The main result of our open platform is the creation of the website http://www.wikiGWA.org and its associated databases.

The two panels in Figure 1 shows the flow chart for utilization and posting GWA data through our platform, respectively. Beside the upfront user interface and the underlying databases, we also implemented scripts to perform sanity checks on data uploaded to wikiGWA. For example, users will be notified by email after they uploaded data that contains negative values for odds ratios. For published studies, the PMID uniqueness is checked and enforced to avoid uploading the same GWA study multiple times. For unpublished or pre-published study, a warning message will be displayed when a user adds a study whose cohort and phenotype are already included in the platform. We will keep monitoring user-uploaded data flowing into our platform and imposing more comprehensive sanity checks along the way.

Figure 1
figure 1

The design and flow of wikiGWA (a) for utilizing data in wikiGWA; (b) for sharing data through wikiGWA.

By the time of the submission of this manuscript, >300 000 SNP associations have been entered into the platform, a majority of which are in the cardiovascular and metabolic phenotypes category. We duplicated this data 100 times to create a repository of 30 million records to test the scalability of wikiGWA. We found the site operates without noticeable delay or malfunction.

Figure 2 shows the LocusZoom plot with data coming directly from wikiGWA by querying the region on chromosome 11 between 42.2 and 42.4 Mb region. This provides a straightforward and intuitive channel for researchers who are interested in potential pleiotropy in this region.

Figure 2
figure 2

A wikiGWA query result displayed in LocusZoom.

Discussion

In summary, we present here an open platform for investigators to share and use first-hand GWAS findings. Our platform allows sharing of large amount of GWA results even for unpublished studies. It also provides a user friendly interface to quickly query data of interest from a large GWAS results collection. It has been tested to hold phenotype–genotype associations for tens of millions of records. Finally, it works seamlessly with a widely used plotting and annotation tool, LocusZoom.

It was reported that using a combination of personal genotype and summary results of GWA could potentially reveal the identity of GWA participants.6 However, this theoretic risk has been explained and played down in practical situations by those who are aiming to collect dense GWA results and those who are striving for a balance research with privacy and protection.7, 8 Nevertheless, to better protect privacy, we currently enforce a policy where a maximum number of 1000 SNP results could be returned from a user query.

To ensure data accuracy and integrity, our program takes an all-or-none approach for uploading and editing of GWA results.
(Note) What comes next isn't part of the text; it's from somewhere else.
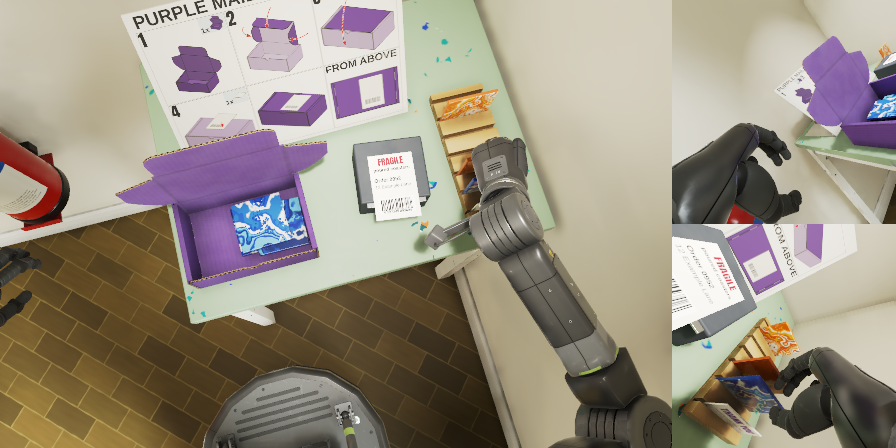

That is, a user can batch upload a full or partial GWA results file and have the option to delete the whole uploaded data of a GWA study, but the user cannot edit individual SNPs. The uploaded file format includes fields for both SNP names and genomic positions. New data entered through our platform are automatically validated for genomic positions, by using map files compiled from dbSNP (http://www.ncbi.nlm.nih.gov/projects/SNP/).

Although our initial target is to share GWA results, we will not disable or discourage the sharing of results of similar format from candidate gene studies. We also encourage unpublished and pre-published data. The majority of the existing data comes from a GWAS study using 1000 Genomes based imputation.9 Albeit grassroots, our design and development team (all six coauthors of this project) will monitor closely the functionality and efficiency of wikiGWA. We have already received users’ feedback through email and the issues were directed to our development team and addressed accordingly. This provides a good model for us to work closely and collaboratively with a large research community to improve this platform and therefore the sharing and utilizing of large-scale GWA findings.